Он потряс головой, почему из всех дней ему об этом вспомнилось именно сейчас.
Его мысли вернулись к представлению редакции о том, как должен выглядеть завтрашний номер (или мечтам, если кому-то угодно).
Конечно, никто не мешал им написать об остальных заложниках, прочих делегатах ЕС, но похищенные иностранцы были примерно так же интересны читателям «Квельспрессен», как подогретая геркулесовая каша. Только смерть одного из них могла удостоиться упоминания на первой странице, да и то с точки зрения того, что угрожало их общему достоянию – Томасу Самуэльссону, человеку, на чьих плечах покоилась безопасность всей Европы.
Он просмотрел обзор того, что прочие европейские средства массовой информации опубликовали на сей счет. Пожалуй, определенный интерес представляла жена румына. Ее снимок сейчас продавался через некое фотоагентство в Париже. Можно было бы опубликовать его и сделать вид, что это Анника и дети, а пока люди прочитают текст под ним, изящный заголовок сверху, они уже окажутся на какой-то из внутренних страниц.
Он посмотрел на свой ручной хронометр.
До критической черты оставалось еще много часов, но Шюман не верил в чудеса. Сейчас им требовалось самим позаботиться о том, чтобы события не стояли на месте.
Он выпил кофе, поднялся и направился к выпускающему редактору новостей.

 

Анника принялась жадно хватать ртом воздух, как только вышла на улицу. Было действительно ужасно холодно. На голубом и абсолютно чистом небе солнце быстро опускалось за здание местного муниципалитета.

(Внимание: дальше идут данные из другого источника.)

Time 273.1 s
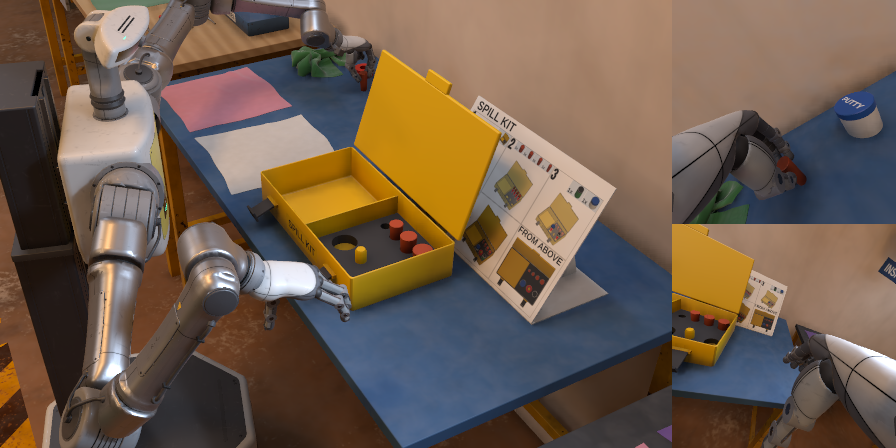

В тени домов сумерки уже начали вступать в свои права.
Снег хрустел под ее подошвами. Голова чесалась от шапки. Улицы по-прежнему не убрали от снега.

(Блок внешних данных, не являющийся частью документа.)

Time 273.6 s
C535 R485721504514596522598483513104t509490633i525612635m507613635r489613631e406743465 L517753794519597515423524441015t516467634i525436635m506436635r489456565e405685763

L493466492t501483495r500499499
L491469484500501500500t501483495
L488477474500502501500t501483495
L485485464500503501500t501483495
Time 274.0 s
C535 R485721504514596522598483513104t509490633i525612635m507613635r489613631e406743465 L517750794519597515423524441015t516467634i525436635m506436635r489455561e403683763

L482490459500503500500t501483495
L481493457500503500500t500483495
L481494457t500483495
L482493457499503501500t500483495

Контора Хандельсбанка находилась всего в двух кварталах от их квартиры, на Флеминггатан у старого детского сада ее детей. Она открыла счет в ней всего пару лет назад и ни разу не появилась там больше. А сейчас договорилась о приватной консультации на 15.15. И дама, ответившая ей по телефону, сначала разговаривала довольно высокомерным тоном и объяснила, что у них на ближайшее время все занято.

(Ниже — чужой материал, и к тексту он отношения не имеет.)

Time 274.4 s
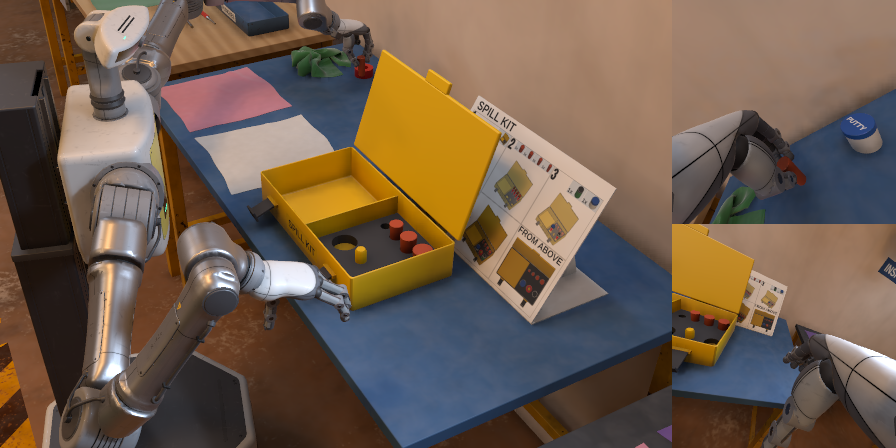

– Но тогда так, – решительно перебила ее Анника. – Я сейчас приду и переведу все мои деньги в банк, где всегда найдут для меня время.
И тогда внезапно для нее отыскали лазейку в 15.15.
Она даже зубами заскрежетала от злости, поняв, что как человек ничего не значит и получила поблажку лишь благодаря своему жирному вкладу. Но потом взяла себя в руки.
– Кончай ныть, – сказала она себе. – И зачем вообще понадобилось вспоминать чертов счет? И угрожать им, как дубиной, бедной консультантше по кредитам?
На вычищенной от снега, но не посыпанной песком дорожке с тыльной стороны станции метро «Родхусет» она поскользнулась и чуть не упала и прилично потянула мышцы в паху с правой стороны.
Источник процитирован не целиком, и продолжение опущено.